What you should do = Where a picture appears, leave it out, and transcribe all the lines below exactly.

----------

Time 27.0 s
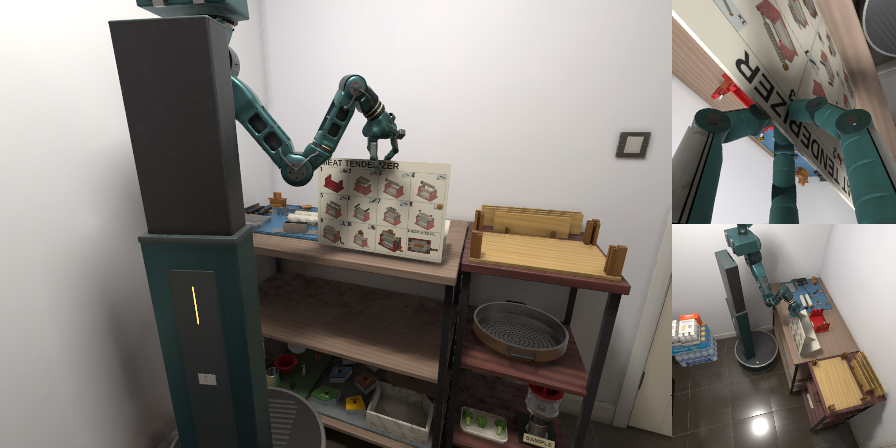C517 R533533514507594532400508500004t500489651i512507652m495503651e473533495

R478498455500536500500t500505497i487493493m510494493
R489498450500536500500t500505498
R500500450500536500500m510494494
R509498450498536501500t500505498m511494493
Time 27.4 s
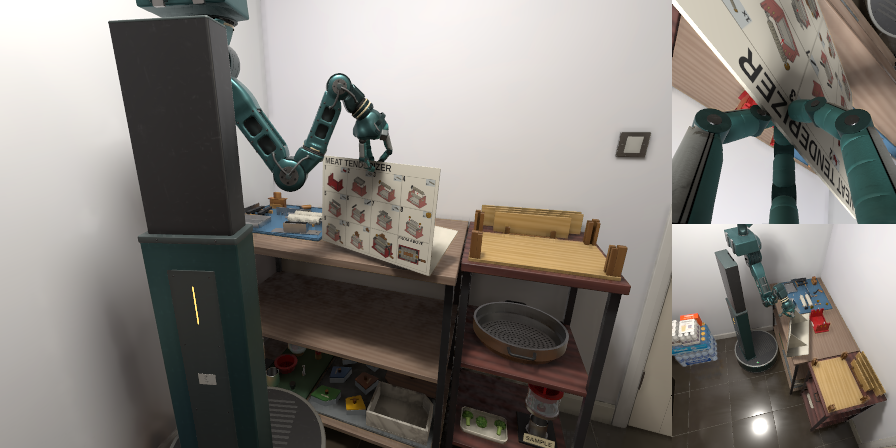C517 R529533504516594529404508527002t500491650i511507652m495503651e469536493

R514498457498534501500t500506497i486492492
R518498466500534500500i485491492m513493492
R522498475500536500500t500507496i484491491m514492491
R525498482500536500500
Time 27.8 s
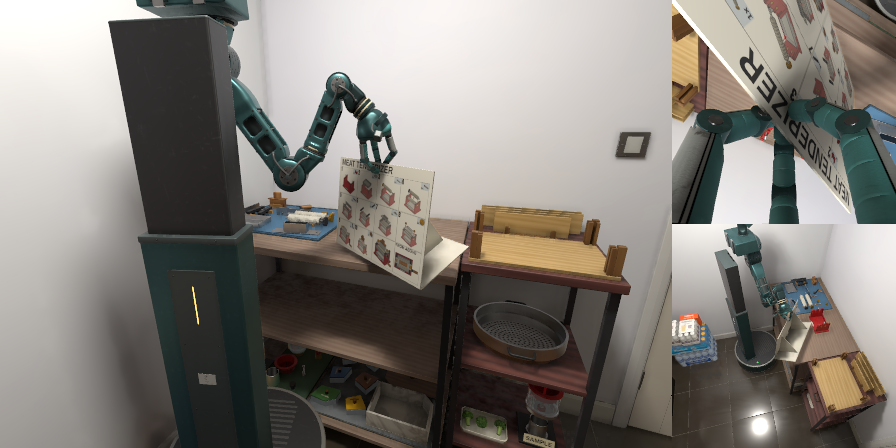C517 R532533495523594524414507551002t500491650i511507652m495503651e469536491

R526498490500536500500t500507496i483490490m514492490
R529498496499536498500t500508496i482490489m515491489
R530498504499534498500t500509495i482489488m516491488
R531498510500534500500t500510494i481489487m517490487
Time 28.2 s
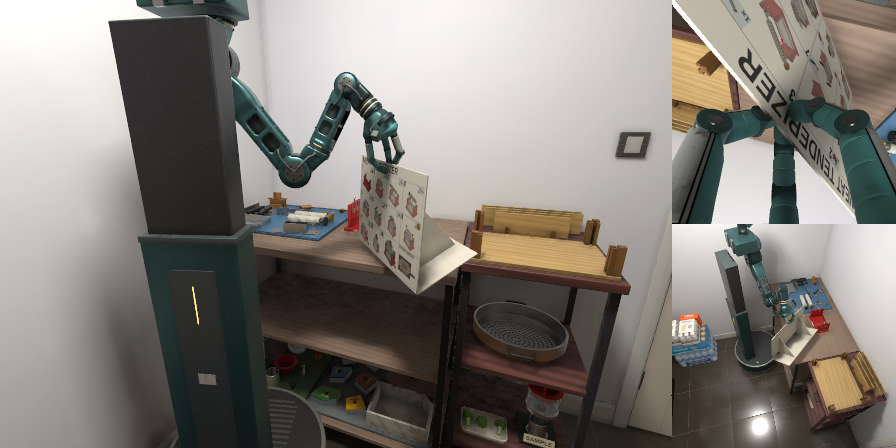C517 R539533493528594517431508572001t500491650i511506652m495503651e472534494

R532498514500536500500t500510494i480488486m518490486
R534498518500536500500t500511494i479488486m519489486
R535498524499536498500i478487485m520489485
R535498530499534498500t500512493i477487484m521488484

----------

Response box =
Time 27.0 s
C517 R533533514507594532400508500004t500489651i512507652m495503651e473533495

R478498455500536500500t500505497i487493493m510494493
R489498450500536500500t500505498
R500500450500536500500m510494494
R509498450498536501500t500505498m511494493
Time 27.4 s
C517 R529533504516594529404508527002t500491650i511507652m495503651e469536493

R514498457498534501500t500506497i486492492
R518498466500534500500i485491492m513493492
R522498475500536500500t500507496i484491491m514492491
R525498482500536500500
Time 27.8 s
C517 R532533495523594524414507551002t500491650i511507652m495503651e469536491

R526498490500536500500t500507496i483490490m514492490
R529498496499536498500t500508496i482490489m515491489
R530498504499534498500t500509495i482489488m516491488
R531498510500534500500t500510494i481489487m517490487
Time 28.2 s
C517 R539533493528594517431508572001t500491650i511506652m495503651e472534494

R532498514500536500500t500510494i480488486m518490486
R534498518500536500500t500511494i479488486m519489486
R535498524499536498500i478487485m520489485
R535498530499534498500t500512493i477487484m521488484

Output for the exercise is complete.